Il est constant et non contesté que Mme [E] a constaté des fuites dans son appartement en février 2015 et qu'un rapport de la société AQUANEF a émis dès le 9 décembre 2015 l'hypothèse que la fuite pouvait trouver son origine dans l'immeuble mitoyen du [Adresse 3] administré par le cabinet Balzano. Ce dernier ne peut toutefois valablement soutenir que le point de départ du délai de prescription se situerait à l'une de ces dates, dans la mesure où seule la prise de conscience d'une faute commise par le syndic, qui constitue en l'espèce le fondement du droit d'agir, est de nature à faire courir ce délai.
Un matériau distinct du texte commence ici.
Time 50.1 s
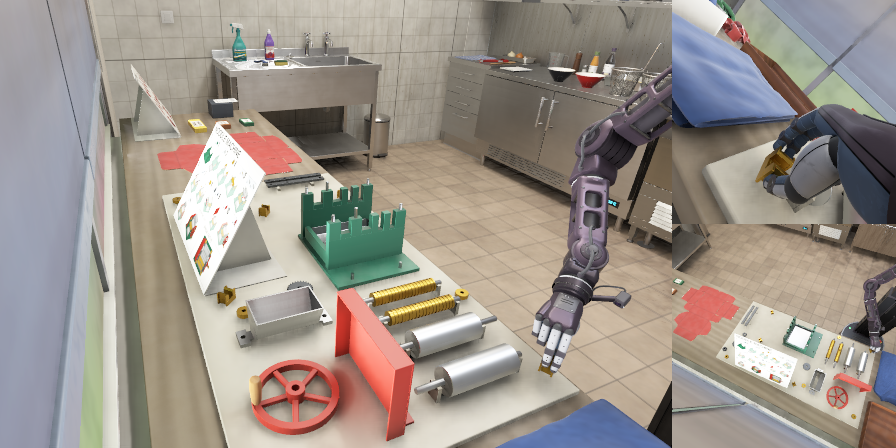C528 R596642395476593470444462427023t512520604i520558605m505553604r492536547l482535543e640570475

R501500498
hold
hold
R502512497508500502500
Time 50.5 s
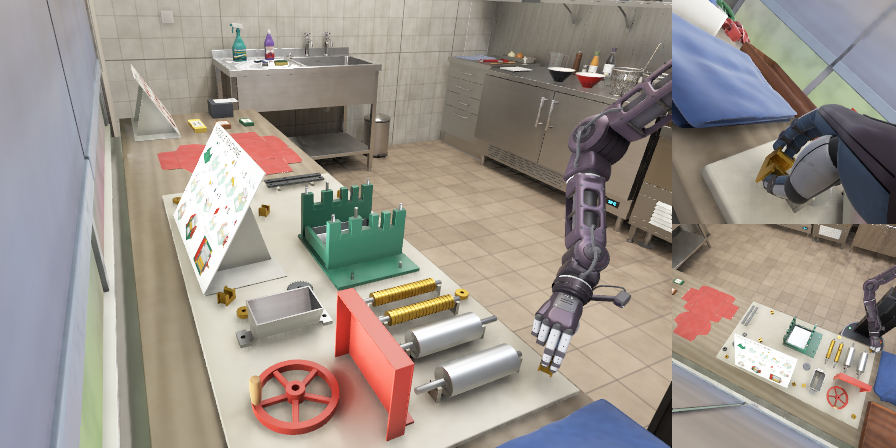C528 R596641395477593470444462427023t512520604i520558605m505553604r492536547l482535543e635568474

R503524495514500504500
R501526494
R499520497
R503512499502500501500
Ce n’est qu'au dépôt du rapport d'expertise que Mme [E] a été en mesure d'identifier la responsabilité personnelle du syndic, l'expert ayant relevé que les désordres étaient pour partie « imputables à l'absence de diligences du cabinet Balzano ». Mme [E] ne pouvait avant cette date connaître les faits lui permettant d'exercer son action à l'encontre du cabinet Balzano, faute d'éléments suffisants de nature à justifier la mise en cause de ce dernier.
Le point de départ du délai de prescription de l'action à l'égard du syndic étant donc fixé au 4 avril 2022, la prescription quinquennale n'était dès lors pas acquise à la date de l'assignation au fond le 23 novembre 2023, sans qu'il y ait lieu de se prononcer sur l'opposabilité de l'effet interruptif des opérations d'expertise à l'égard du syndic, ce moyen étant en l'espèce sans objet compte tenu du point de départ retenu.
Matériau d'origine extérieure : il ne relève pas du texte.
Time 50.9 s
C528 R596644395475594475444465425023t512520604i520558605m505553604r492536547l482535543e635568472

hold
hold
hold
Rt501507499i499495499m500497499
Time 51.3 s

La fin de non-recevoir tirée de la prescription quinquennale de l'action de la compagnie Groupama Grand Est soulevée par le cabinet Balzano sera donc rejetée.
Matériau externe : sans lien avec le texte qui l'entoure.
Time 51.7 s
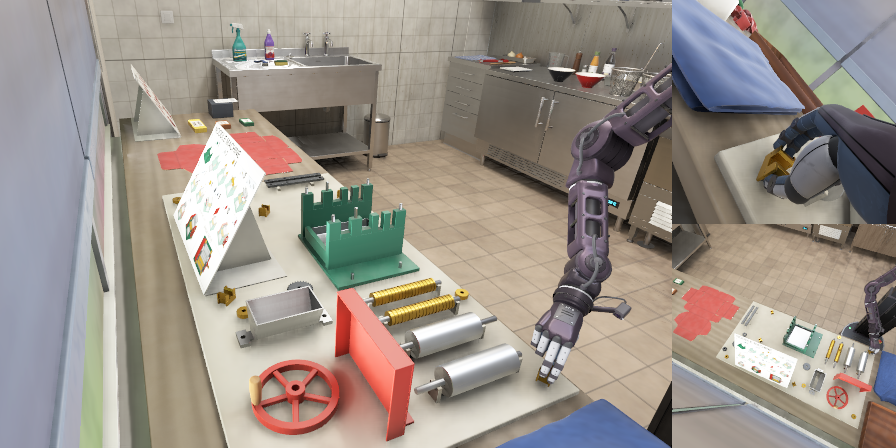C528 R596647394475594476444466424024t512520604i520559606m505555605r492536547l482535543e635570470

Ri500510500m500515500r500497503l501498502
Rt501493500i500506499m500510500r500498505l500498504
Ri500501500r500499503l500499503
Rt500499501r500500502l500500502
S'agissant de l'action à l'encontre de la SCI Ly Pei Loan Invest, le point de départ de la prescription quinquennale de l'action dirigée à son encontre sera retenu également au 4 avril 2022, date du dépôt du rapport d'expertise dans lequel l'expert relève qu'à compter du 5 juillet 2019, « le tribunal se prononcera sur la répartition des responsabilités entre le cabinet Balzano et la SCI LY PEI LOAN ». Ce n'est donc qu'à cette occasion que Mme [E] a eu connaissance des faits susceptibles d'engager la responsabilité de la SCI Ly Pei Loan Invest, sans que cette dernière ne justifie d'une date antérieure à laquelle Mme [E] aurait pu avoir cette connaissance.
Il s'ensuit que l'action de la compagnie Groupama Grand Est, introduite par acte d'huissier du 23 novembre 2023, n'est donc pas prescrite. La fin de non-recevoir soulevée par la SCI Ly Pei Loan Invest à ce titre sera donc rejetée.
Sur les autres demandes
En application des dispositions de l'article 696 du code de procédure civile, succombant à l'incident, le cabinet Balzano et la SCI Ly Pei Loan Invest seront condamnés au paiement des dépens.
L'équité ne commande pas de prononcer de condamnation au titre de l'article 700 du code de procédure civile. Les parties seront déboutées de leurs demandes à ce titre.
PAR CES MOTIFS
Le juge de la mise en état, statuant par ordonnance contradictoire mise à disposition au greffe et susceptible d'appel dans les conditions de l'article 795 du code de procédure civile,
REJETTE la fin de non-recevoir tirée du défaut de qualité et d'intérêt à agir soulevée par le cabinet Balzano ;
JOINT au fond la demande incidente valablement formée devant le juge de la mise en état par la SCI Ly Pei Loan Invest s'agissant de la fin de non-recevoir tirée du défaut de qualité à agir de la compagnie Groupama Grand Est à son encontre et la RENVOIE à la formation de jugement ;
INVITE les parties à développer les moyens tirés de cette fin de non-recevoir dans leurs conclusions au fond ;
CONDAMNE le cabinet Balzano et la SCI Ly Pei Loan Invest aux dépens ;
DÉBOUTE les parties de toutes leurs autres demandes plus amples ou contraires ;
RENVOIE l'affaire à l'audience de mise en état du 12 février 2025 à 10 heures 10 pour conclusions des défendeurs avant le 15 janvier 2025 puis réplique de la demanderesse ensuite.